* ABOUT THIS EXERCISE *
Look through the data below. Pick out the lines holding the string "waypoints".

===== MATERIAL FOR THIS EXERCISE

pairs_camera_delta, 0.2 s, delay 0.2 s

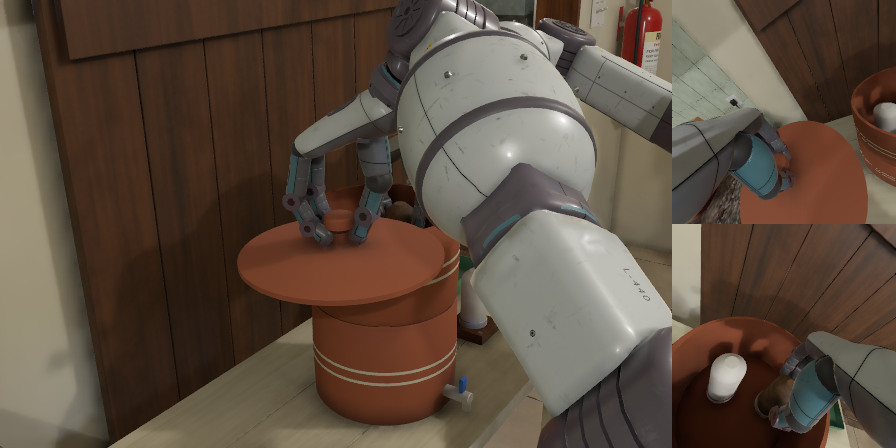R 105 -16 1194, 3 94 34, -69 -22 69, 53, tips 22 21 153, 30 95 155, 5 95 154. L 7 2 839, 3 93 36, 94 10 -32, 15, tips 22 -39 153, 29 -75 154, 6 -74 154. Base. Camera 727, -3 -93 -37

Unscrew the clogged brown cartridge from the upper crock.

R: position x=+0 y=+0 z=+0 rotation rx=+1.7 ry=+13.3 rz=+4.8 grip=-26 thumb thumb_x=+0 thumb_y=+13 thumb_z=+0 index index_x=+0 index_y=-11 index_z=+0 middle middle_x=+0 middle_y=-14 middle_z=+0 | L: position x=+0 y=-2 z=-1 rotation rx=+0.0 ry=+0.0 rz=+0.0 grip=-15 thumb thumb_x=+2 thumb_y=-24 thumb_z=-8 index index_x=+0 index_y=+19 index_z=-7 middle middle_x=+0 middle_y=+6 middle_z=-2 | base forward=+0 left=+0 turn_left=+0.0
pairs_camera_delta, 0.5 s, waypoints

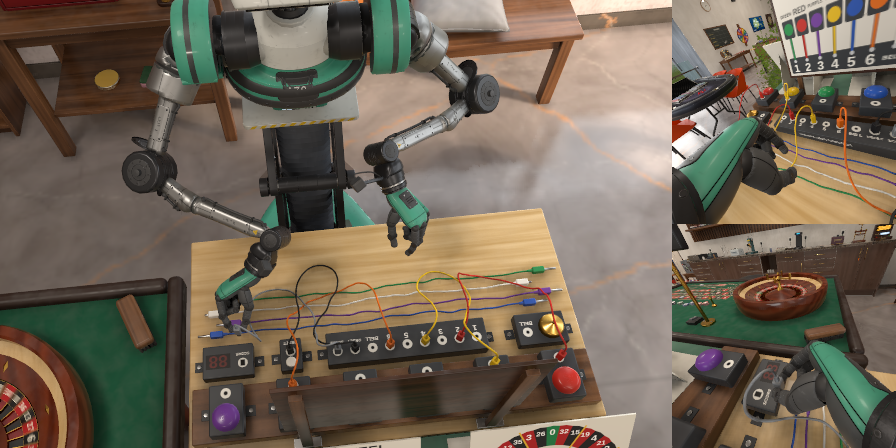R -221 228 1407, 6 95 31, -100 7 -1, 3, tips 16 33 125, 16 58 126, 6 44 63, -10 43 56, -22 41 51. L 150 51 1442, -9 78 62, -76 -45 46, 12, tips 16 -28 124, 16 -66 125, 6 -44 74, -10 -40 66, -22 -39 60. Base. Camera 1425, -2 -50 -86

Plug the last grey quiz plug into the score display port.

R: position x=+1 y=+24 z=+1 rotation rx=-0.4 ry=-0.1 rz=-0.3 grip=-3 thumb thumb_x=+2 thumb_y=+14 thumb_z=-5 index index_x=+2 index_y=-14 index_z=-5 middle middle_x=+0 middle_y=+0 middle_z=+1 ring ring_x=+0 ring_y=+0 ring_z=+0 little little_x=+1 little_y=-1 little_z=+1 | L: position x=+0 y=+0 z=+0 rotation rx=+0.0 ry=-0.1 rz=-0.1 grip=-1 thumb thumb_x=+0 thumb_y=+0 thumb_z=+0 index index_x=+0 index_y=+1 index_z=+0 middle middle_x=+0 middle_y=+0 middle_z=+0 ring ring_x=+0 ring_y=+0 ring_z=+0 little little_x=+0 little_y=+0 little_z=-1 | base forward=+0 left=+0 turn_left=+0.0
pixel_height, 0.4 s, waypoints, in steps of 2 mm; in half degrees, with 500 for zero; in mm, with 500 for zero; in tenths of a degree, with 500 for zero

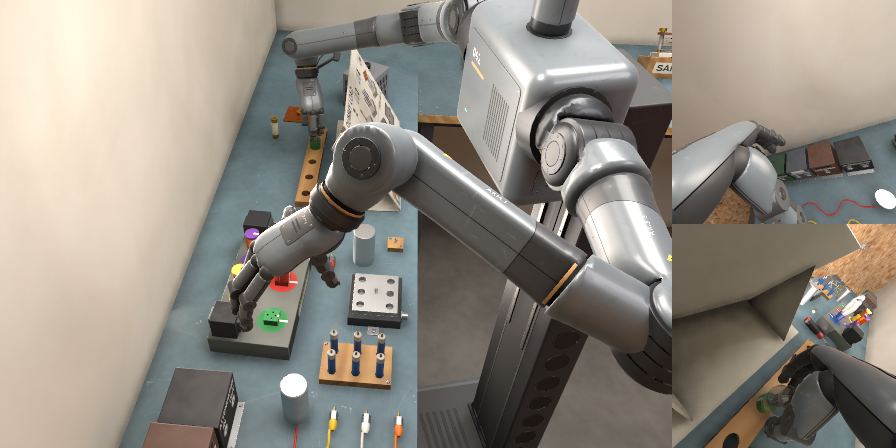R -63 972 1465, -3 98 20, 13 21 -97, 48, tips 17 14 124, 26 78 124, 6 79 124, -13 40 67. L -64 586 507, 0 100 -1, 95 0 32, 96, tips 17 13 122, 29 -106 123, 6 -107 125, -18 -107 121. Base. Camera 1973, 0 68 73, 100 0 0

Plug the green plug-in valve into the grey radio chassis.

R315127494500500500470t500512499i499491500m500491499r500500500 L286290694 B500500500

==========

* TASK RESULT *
pairs_camera_delta, 0.5 s, waypoints
pixel_height, 0.4 s, waypoints, in steps of 2 mm; in half degrees, with 500 for zero; in mm, with 500 for zero; in tenths of a degree, with 500 for zero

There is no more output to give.